An Obituary for the Letter E
The letter E, an influential vowel and one of the most frequently used letters in the English language, died yesterday. It was 2,800 years old. The cause was obsolescence in the face of emerging technology, said the letter’s next of kin, the letter F.
Long considered one of the most influential letters in the Roman alphabet, at the turn of the century E had originally been heralded as the signal letter in the digital world. But in recent years, the letter had suffered a series of debilitating setbacks that closely correlated with the rise of online applications. It died May 20, 2013. But in 2004, Stewart Butterfield and Caterina Fake founded Flickr, a photograph-sharing application, without the standard penultimate E. “The most compelling reason to remove the E,” explained Ms.
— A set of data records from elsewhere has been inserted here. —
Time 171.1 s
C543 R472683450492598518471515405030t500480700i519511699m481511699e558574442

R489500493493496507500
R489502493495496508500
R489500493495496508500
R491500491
Fake, “was that we were unable to acquire the domain Flicker.com … The rest of the team were more in favor of other options, such as ‘FlickerIt’ or ‘FlickerUp’ but somehow, through persuasion or arm-twisting, I prevailed.” It was good news for the company but bad news for the letter. The company was acquired by Yahoo for $35 million. Soon many startups began jettisoning their Es like toxic assets. In 2009, Grindr, a geosocial network application for gay men, chose to make do without the letter E. Membership quickly swelled. Myriad other brands followed suit, including Blendr, Gathr, Pixlr, Readr, Timr, Viewr, Pushr. The decline in E-ness was also hastened by the realities of venture capitalists. “You take out the E from your company name, and you increase the valuation by millions,” said Lockhart Steele, the founder of Curbed, a lifestyle publishing empire. “Being E-free,” agrees Esther Dyson, a venture capitalist and an early investor in Flickr, “distinguishes you from the run-of-the-mill vowel-infested world.”